I'm not sure I'm following. All PyCall.jl wants to do is ensure that the conda environment it is operating in has numpy installed. Normally, this is a conda environment that is created specifically for a Julia install, but from a conda installed Julia this is an existing conda environment.

mkitti commented 1 year ago

Could we consider adding --freeze-installed instead?

MilesCranmer commented 1 year ago

Wait, I thought this line was the cause of the downstream issues? Doesn’t Conda.add() update the numpy version and reinstall?

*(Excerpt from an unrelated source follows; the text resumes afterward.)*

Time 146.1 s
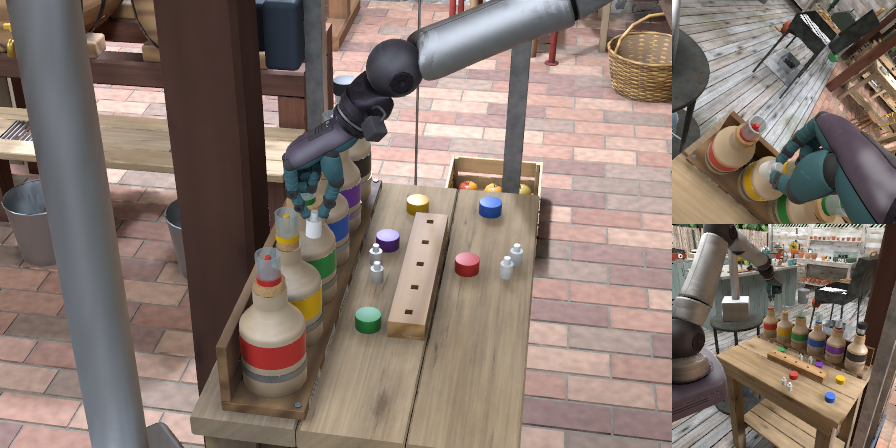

MilesCranmer commented 1 year ago

https://docs.conda.io/projects/conda/en/latest/commands/install.html

Conda attempts to install the newest versions of the requested packages. To accomplish this, it may update some packages that are already installed, or install additional packages. To prevent existing packages from updating, use the --freeze-installed option.

(maybe that’s what you meant by --freeze-installed?)

MilesCranmer commented 1 year ago

I think it’s safer to entirely turn off calls to conda install when inside a conda-forge build script though. Just feels a bit dangerous. What if even with freeze-installed, it installs some other packages which are not present in the env that conda-forge is building?

mkitti commented 1 year ago

Actually, I think we want --satisfied-skip-solve

mkitti commented 1 year ago

What if even with freeze-installed, it installs some other packages which are not present in the env that conda-forge is building?

It should throw errors since you did not previously add all the needed dependencies.

MilesCranmer commented 1 year ago

Okay I added the required functionality in https://github.com/JuliaPy/Conda.jl/pull/240

mkitti commented 1 year ago

See https://github.com/JuliaPy/Conda.jl/pull/241

ngam commented 1 year ago

I think it’s safer to entirely turn off calls to conda install when inside a conda-forge build script though.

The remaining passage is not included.